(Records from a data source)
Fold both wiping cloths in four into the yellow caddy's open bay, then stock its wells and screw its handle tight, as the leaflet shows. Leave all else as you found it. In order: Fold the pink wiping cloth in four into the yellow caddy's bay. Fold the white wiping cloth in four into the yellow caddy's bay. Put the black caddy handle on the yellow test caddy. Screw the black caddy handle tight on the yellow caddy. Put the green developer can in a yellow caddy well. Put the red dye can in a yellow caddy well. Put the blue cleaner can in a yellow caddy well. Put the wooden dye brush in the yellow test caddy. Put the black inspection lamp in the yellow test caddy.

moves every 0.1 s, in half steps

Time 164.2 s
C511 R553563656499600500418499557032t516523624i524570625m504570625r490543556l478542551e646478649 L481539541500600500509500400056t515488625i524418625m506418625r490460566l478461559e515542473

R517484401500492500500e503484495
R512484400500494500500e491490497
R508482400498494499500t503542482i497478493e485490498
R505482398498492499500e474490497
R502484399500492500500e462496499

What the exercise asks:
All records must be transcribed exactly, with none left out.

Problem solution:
Fold both wiping cloths in four into the yellow caddy's open bay, then stock its wells and screw its handle tight, as the leaflet shows. Leave all else as you found it. In order: Fold the pink wiping cloth in four into the yellow caddy's bay. Fold the white wiping cloth in four into the yellow caddy's bay. Put the black caddy handle on the yellow test caddy. Screw the black caddy handle tight on the yellow caddy. Put the green developer can in a yellow caddy well. Put the red dye can in a yellow caddy well. Put the blue cleaner can in a yellow caddy well. Put the wooden dye brush in the yellow test caddy. Put the black inspection lamp in the yellow test caddy.

moves every 0.1 s, in half steps

Time 164.2 s
C511 R553563656499600500418499557032t516523624i524570625m504570625r490543556l478542551e646478649 L481539541500600500509500400056t515488625i524418625m506418625r490460566l478461559e515542473

R517484401500492500500e503484495
R512484400500494500500e491490497
R508482400498494499500t503542482i497478493e485490498
R505482398498492499500e474490497
R502484399500492500500e462496499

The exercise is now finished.